He had bid her to come home to where he first met her, where he first convinced her to listen to his truths that would have been kinder as lies; that meant Dominaria, and more, it meant the Vess family estate. Appearing in a swirl of black on the small rise behind the house, Liliana looked out upon the ruins of what had once been her entire world.

The ground was a swampy mess, soil eroded and corrupted. Odd, that she should love a marsh so deeply when a marsh had destroyed her home. Vess Manor was a ruin, more decrepit than could be explained by time alone, and the stronghold that should have held it in protective shadow loomed like a rotten limb jammed into the ground, tilted and unsteady. Liliana took a deep breath and started walking toward the house, not allowing her magic to shield her from the mud squelching underfoot or the water seeping into her shoes.

"Come home," whispered the voice out of her past, echoing between her ears, implacable and ancient. "Come home to me."

She walked on, toward the ruins of her family home, memories of better times trying to flood her mind. Long days of training with Lady Ana and the Forward Order, of running through the sunlit fields with her brother, of tumbling in the hay with the village boys attracted by her budding charms. Liliana pushed those fragments of idyllic light aside. That girl had been a healer and a general's daughter, destined to decorate a court and hang from a noble's arm, a bauble at best, not a diamond in her own right. Everything she had suffered, everything she had lost, it had all served to make her more than that girl ever could have been.

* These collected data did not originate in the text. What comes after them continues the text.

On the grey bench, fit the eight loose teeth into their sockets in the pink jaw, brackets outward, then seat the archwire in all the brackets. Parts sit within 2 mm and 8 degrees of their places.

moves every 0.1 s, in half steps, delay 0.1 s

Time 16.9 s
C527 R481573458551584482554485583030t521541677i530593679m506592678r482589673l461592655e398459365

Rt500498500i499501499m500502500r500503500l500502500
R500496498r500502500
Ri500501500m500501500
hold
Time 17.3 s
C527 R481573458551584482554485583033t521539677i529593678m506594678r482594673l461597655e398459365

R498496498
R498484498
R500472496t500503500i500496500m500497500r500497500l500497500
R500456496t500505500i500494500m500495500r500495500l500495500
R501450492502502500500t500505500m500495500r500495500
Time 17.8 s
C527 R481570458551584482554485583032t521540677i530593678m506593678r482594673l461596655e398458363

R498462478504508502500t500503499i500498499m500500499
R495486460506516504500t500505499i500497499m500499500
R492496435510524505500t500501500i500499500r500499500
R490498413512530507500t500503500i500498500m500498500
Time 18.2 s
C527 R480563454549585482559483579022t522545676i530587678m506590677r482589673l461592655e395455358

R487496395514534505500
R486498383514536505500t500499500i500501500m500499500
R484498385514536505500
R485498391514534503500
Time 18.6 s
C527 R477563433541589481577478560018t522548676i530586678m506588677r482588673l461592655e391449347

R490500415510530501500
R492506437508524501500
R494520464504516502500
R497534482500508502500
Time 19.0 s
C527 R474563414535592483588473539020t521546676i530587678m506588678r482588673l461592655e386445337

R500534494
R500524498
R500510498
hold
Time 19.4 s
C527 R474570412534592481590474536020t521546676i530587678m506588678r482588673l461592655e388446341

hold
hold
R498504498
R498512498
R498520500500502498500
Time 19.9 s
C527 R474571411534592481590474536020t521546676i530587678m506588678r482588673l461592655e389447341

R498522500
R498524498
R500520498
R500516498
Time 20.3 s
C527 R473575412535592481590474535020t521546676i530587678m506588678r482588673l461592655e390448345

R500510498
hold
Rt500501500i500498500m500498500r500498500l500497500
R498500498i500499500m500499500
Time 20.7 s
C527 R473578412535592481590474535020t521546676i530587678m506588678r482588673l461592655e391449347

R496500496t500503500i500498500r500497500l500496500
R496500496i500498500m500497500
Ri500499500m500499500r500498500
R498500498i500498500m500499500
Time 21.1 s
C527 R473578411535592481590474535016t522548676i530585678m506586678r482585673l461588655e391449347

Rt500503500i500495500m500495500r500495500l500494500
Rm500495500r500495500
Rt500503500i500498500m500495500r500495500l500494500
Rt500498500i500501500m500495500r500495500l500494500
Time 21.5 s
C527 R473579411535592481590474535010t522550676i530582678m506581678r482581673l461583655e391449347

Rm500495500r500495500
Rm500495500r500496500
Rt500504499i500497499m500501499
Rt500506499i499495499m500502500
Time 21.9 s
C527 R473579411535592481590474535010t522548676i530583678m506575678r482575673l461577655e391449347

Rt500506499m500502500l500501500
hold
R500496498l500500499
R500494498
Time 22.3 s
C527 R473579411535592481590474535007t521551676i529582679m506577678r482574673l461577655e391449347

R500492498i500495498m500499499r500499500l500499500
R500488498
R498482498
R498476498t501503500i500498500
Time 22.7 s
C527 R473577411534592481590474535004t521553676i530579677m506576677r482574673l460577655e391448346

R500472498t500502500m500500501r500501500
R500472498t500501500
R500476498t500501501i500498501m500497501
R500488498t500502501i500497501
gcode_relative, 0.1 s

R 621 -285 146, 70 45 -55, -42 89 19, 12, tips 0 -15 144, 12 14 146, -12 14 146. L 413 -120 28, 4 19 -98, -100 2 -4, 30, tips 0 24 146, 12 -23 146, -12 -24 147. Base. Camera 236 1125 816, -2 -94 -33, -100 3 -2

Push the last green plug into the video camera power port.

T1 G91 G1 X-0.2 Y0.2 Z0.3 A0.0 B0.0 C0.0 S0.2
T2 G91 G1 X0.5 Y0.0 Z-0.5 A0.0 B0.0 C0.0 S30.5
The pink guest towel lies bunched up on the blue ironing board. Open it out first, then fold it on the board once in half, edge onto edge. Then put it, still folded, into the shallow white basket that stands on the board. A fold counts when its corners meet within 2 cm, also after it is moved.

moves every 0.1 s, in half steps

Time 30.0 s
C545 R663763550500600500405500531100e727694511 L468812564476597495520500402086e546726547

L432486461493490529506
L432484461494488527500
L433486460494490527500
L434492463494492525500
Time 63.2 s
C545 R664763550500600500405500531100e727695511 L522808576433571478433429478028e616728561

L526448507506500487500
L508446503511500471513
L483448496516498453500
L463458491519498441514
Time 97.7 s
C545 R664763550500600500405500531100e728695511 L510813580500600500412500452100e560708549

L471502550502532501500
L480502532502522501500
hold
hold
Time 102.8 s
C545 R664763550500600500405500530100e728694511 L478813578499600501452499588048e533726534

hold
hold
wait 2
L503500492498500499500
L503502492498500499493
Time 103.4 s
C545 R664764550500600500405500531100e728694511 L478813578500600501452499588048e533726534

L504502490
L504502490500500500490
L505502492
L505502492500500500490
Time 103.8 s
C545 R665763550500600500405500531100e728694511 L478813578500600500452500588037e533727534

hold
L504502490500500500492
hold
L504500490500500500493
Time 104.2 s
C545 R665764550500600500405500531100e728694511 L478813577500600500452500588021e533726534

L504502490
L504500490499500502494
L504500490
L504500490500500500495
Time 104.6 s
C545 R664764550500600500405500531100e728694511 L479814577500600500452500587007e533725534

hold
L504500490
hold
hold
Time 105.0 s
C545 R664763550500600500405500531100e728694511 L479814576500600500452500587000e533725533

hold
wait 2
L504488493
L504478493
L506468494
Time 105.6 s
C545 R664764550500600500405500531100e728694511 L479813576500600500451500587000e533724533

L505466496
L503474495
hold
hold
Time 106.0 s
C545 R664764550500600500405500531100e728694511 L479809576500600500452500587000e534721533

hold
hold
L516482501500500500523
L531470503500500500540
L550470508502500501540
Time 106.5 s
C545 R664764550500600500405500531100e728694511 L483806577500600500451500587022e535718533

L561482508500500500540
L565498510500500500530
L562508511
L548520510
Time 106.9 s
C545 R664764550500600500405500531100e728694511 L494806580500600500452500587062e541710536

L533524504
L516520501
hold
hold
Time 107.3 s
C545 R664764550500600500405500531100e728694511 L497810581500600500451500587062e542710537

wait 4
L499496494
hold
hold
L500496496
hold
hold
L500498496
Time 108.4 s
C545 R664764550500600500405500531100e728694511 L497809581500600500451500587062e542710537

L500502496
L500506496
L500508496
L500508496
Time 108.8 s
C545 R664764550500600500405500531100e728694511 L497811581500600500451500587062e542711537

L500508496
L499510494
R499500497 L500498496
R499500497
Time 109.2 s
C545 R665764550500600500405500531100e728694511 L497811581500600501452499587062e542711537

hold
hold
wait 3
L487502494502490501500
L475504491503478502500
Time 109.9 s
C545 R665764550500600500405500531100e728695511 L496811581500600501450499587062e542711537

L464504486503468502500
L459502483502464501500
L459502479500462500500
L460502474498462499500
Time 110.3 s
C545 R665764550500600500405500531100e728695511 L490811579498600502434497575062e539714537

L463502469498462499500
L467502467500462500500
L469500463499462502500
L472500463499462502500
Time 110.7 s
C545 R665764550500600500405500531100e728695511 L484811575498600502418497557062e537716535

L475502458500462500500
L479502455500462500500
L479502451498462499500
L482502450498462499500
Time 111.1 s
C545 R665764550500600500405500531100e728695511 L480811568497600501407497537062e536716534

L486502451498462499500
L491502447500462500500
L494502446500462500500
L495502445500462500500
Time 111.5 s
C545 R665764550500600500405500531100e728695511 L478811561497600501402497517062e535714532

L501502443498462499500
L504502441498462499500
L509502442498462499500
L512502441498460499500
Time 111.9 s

She had no regrets. Nor would she allow them to seep into her mind as the corruption still seeped through the soil, a reminder of Belzenlok which Dominaria might never expel.

The house was unstable, she could see that clearly, and so she veered around it, moving toward the graveyard where generations of supplicants and Vess ancestors were buried.

The soil there was firmer, less yielding, as if even Belzenlok and Josu had been able to overcome the weight of so many of the dead. She walked until she reached the great Dominarian oak at the graveyard's center, then sat, her back to the trunk, and closed her eyes.

When she opened them again, the house was as it had been in her youth, the light golden and innocent in its brightness, and everything had the faint gleam around the edges that told her she was dreaming. If that weren't enough, the Raven Man stood before her, the only thing in the recreation of Vess Manor whose outline didn't shine but seemed instead to swallow the light.

"So I'm here, and I'm asleep, which I know you like, since I'm less likely to stab you when I'm unconscious," she said. "What do you want from me?"

"I wanted you to find me, and it seems you have. You've grown into what I knew you could become. You're almost ready for me."

"Ready for what, Lim-Dûl?" She stressed his name as hard as she could, watching for his reaction.

To her disappointment, he simply laughed. "It's been some time since I've heard that name spoken, in or out of dreams."

"If it pleases you, I won't do it again. If it harms you, I'll never stop."

He laughed again, and this time, it was the cry of a raven, primal and hungry. "Oh, Lili, you wonder why I've always wanted you so? Why you were the prize I chose to cultivate? We could work miracles together. We could—"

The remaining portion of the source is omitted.